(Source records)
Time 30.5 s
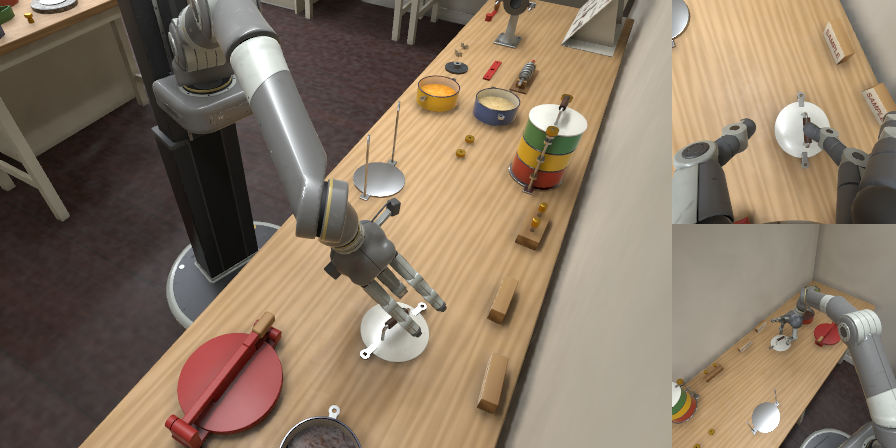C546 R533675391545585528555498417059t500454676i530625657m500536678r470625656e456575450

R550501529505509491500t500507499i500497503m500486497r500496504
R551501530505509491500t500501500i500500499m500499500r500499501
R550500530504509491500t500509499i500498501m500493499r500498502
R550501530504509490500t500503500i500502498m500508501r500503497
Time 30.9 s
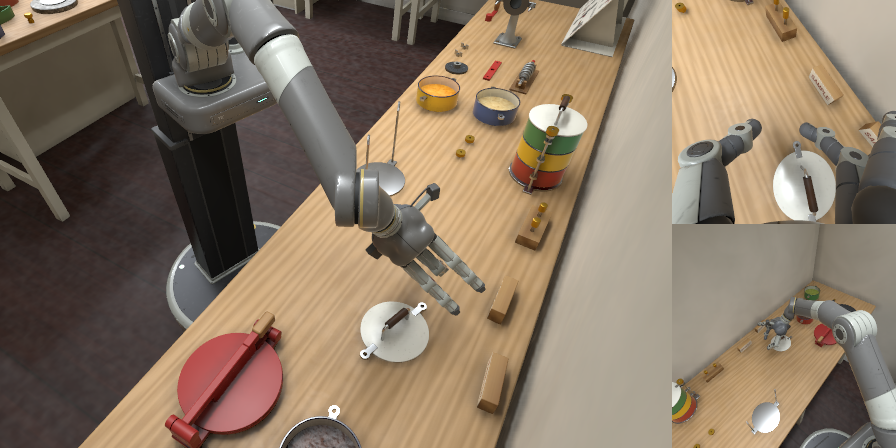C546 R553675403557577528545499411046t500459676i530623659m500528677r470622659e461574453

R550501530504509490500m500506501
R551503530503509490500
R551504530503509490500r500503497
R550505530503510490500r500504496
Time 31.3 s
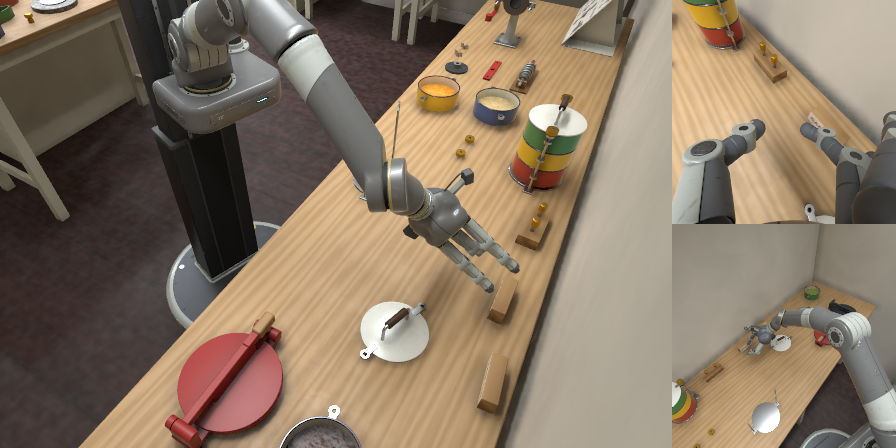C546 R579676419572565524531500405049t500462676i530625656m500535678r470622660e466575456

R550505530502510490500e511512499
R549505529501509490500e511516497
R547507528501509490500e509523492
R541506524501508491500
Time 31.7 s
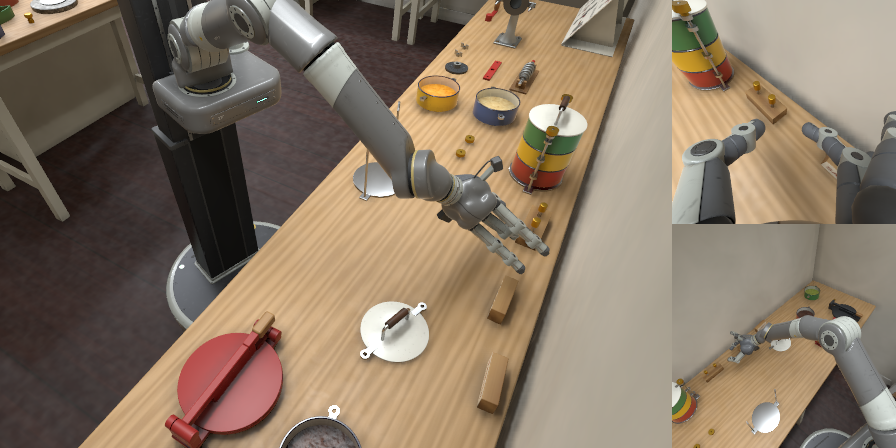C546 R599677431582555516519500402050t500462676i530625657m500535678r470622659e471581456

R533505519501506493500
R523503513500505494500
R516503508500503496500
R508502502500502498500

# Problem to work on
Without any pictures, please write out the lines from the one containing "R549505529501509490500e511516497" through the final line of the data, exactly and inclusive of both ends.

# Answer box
R549505529501509490500e511516497
R547507528501509490500e509523492
R541506524501508491500
Time 31.7 s
C546 R599677431582555516519500402050t500462676i530625657m500535678r470622659e471581456

R533505519501506493500
R523503513500505494500
R516503508500503496500
R508502502500502498500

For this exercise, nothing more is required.